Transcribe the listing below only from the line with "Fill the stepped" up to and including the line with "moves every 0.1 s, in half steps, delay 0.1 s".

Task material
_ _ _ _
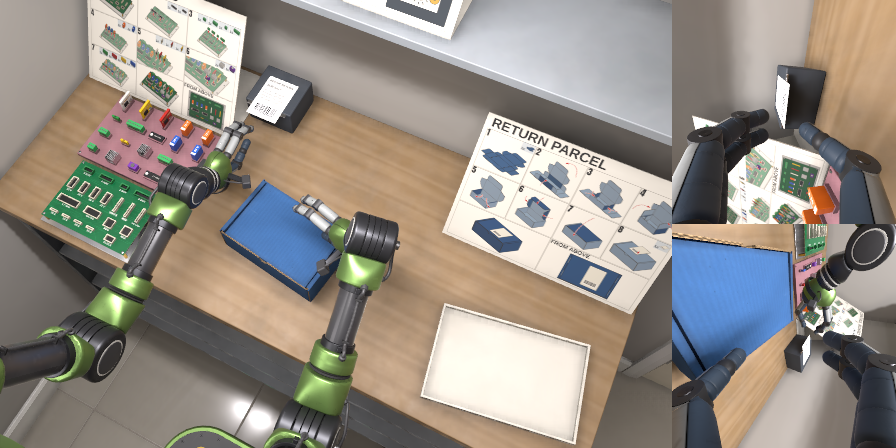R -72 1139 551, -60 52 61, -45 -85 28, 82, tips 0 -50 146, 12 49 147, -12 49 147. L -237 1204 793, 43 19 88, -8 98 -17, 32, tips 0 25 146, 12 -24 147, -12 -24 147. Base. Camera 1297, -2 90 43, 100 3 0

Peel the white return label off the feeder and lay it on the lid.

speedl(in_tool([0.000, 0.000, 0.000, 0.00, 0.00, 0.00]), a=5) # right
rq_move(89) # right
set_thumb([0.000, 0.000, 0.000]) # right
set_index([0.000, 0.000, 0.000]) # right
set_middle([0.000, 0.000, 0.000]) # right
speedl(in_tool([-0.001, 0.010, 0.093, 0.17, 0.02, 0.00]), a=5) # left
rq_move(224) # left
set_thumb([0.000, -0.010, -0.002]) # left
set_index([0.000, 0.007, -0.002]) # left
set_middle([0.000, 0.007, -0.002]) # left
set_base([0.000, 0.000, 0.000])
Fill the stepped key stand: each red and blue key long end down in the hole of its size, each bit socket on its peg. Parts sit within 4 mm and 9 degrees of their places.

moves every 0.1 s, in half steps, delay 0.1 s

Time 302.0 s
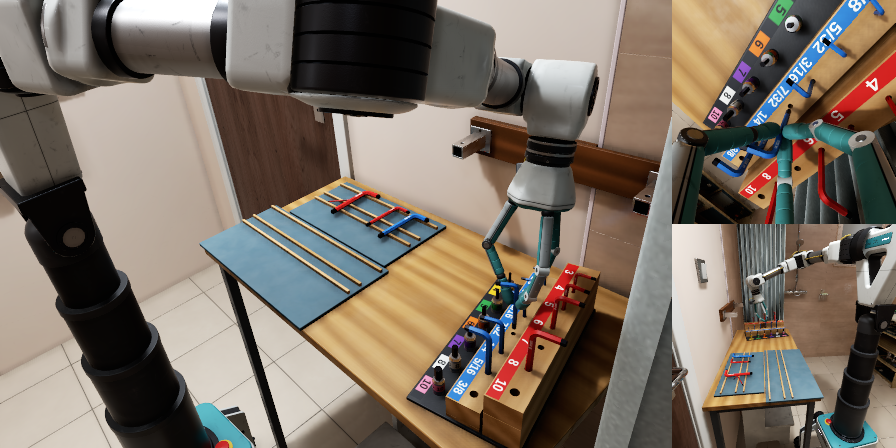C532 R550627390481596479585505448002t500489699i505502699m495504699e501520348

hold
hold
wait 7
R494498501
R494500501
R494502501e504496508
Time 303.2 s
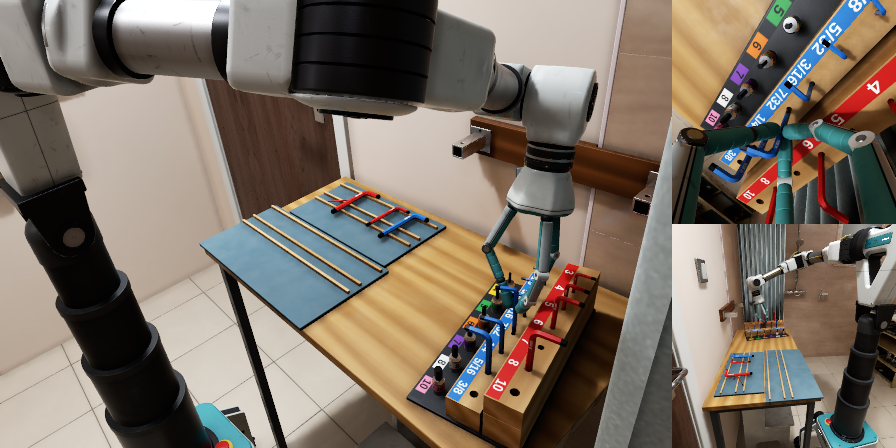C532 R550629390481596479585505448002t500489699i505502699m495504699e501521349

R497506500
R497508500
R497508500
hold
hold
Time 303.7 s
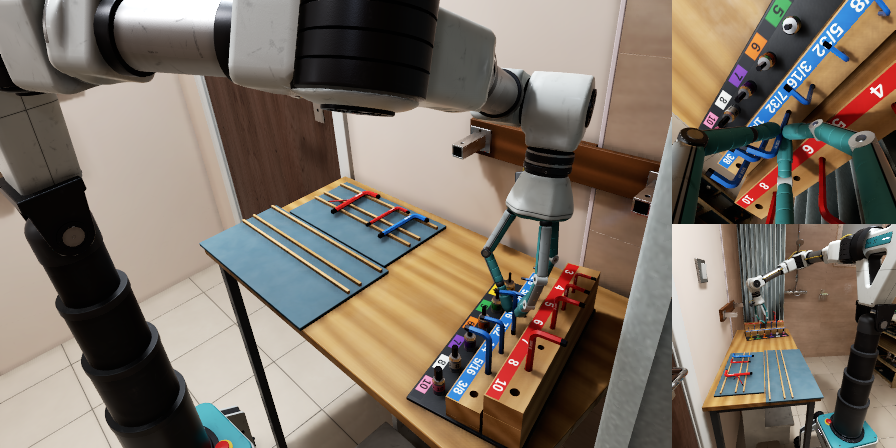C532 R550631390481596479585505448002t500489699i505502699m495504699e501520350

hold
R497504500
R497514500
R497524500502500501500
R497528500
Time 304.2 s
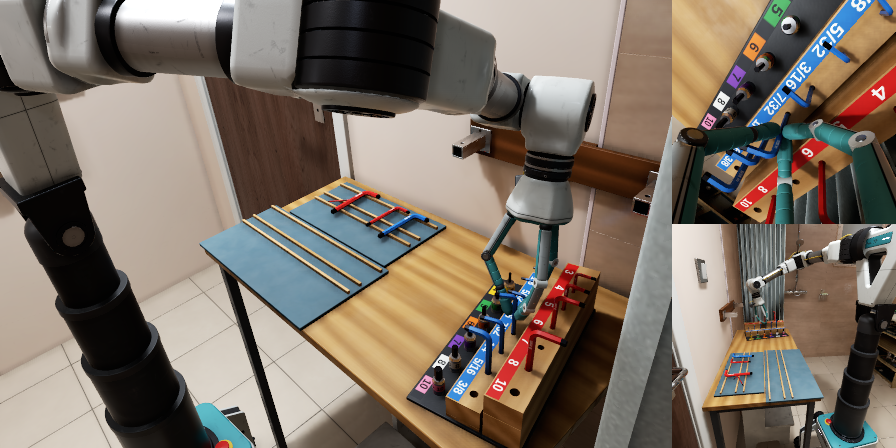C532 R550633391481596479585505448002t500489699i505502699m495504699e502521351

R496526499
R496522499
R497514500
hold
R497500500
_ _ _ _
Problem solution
Fill the stepped key stand: each red and blue key long end down in the hole of its size, each bit socket on its peg. Parts sit within 4 mm and 9 degrees of their places.

moves every 0.1 s, in half steps, delay 0.1 s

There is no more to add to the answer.